Mucopolysaccharidosis type VII (MPS VII) is characterized by deficient ß-glucuronidase (GUSB) activity, which leads to accumulation of chondroitin, heparan and dermatan sulfate glycosaminoglycans (GAGs), and multisystemic disease. MPS VII patients can develop kypho-scoliotic deformity and spinal cord compression due to disease of intervertebral disks, vertebral bodies, and associated tissues. We have previously demonstrated in MPS VII dogs that intervertebral disks degenerate, vertebral bodies have irregular surfaces, and vertebral body epiphyses have reduced calcification, but the pathophysiological mechanisms underlying these changes are unclear. We hypothesized that some of these manifestations could be due to upregulation of destructive proteases, possibly via the binding of GAGs to Toll-like receptor 4 (TLR4), as has been proposed for other tissues in MPS models. In this study, the annulus fibrosus of the intervertebral disk of 6-month-old MPS VII dogs had cathepsin B and K activities that were 117- and 2-fold normal, respectively, which were associated with elevations in mRNA levels for these cathepsins as well as TLR4. The epiphyses of MPS VII dogs had a marked elevation in mRNA for the cartilage-associated gene collagen II, consistent with a developmental delay in the conversion of the cartilage to bone in this region. The spine obtained at autopsy from a young man with MPS VII exhibited similar increased cartilage in the vertebral bodies adjacent to the end plates, disorganization of the intervertebral disks, and irregular vertebral end plate morphology. These data suggest that the pathogenesis of destructive changes in the spine in MPS VII may involve upregulation of cathepsins. Inhibition of destructive proteases, such as cathepsins, might reduce spine disease in patients with MPS VII or related disorders.

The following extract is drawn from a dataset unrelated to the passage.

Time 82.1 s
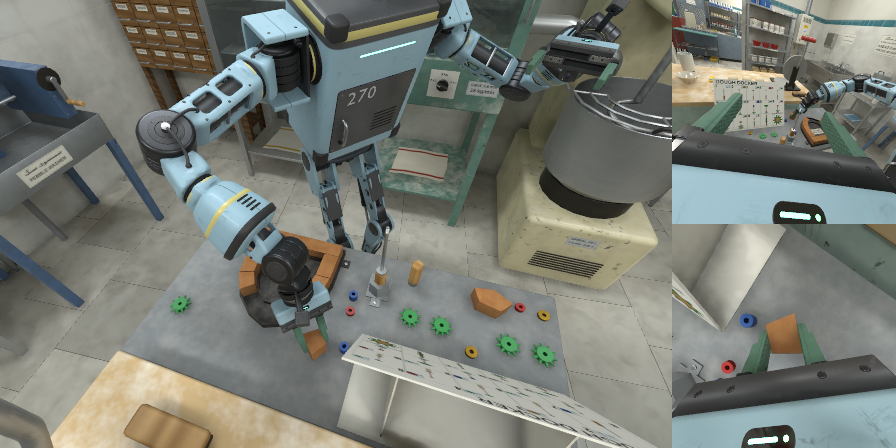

Effect of neonatal gene therapy on lumbar spine disease in mucopolysaccharidosis VII dogs.

Mucopolysaccharidosis VII (MPS VII) is due to deficient ß-glucuronidase (GUSB) activity, which leads to accumulation of chondroitin, heparan, and dermatan sulfate glycosaminoglycans in various tissues including those of the spine. Associated spine disease can be due to abnormalities in the vertebrae, the intervertebral disks, or other spine tissues. The goal of this study was to determine if neonatal gene therapy could prevent lumbar spine disease in MPS VII dogs. MPS VII dogs were injected intravenously with a retroviral vector (RV) expressing canine GUSB at 2 to 3 days after birth, which resulted in transduction of hepatocytes that secreted GUSB into blood. Expression was stable for up to 11 years, and mean survival was increased from 0.4 years in untreated dogs to 6.1 years in treated dogs. Despite a profound positive clinical effect, 6-month-old RV-treated MPS VII dogs still had hypoplastic ventral epiphyses with reduced calcification in the lumbar spine, which resulted in a reduced stiffness and increased range of motion that were not improved relative to untreated MPS VII dogs. At six to 11 years of age, ventral vertebrae remained hypoplastic in RV-treated MPS VII dogs, and there was desiccation of the nucleus pulposus in some disks. Histochemical staining demonstrated that disks did not have detectable GUSB activity despite high serum GUSB activity, which is likely due to poor diffusion into this relatively avascular structure. Thus, neonatal gene therapy cannot prevent lumbar spine disease in MPS VII dogs, which predicts that enzyme replacement therapy (ERT) will similarly be relatively ineffective even if started at birth.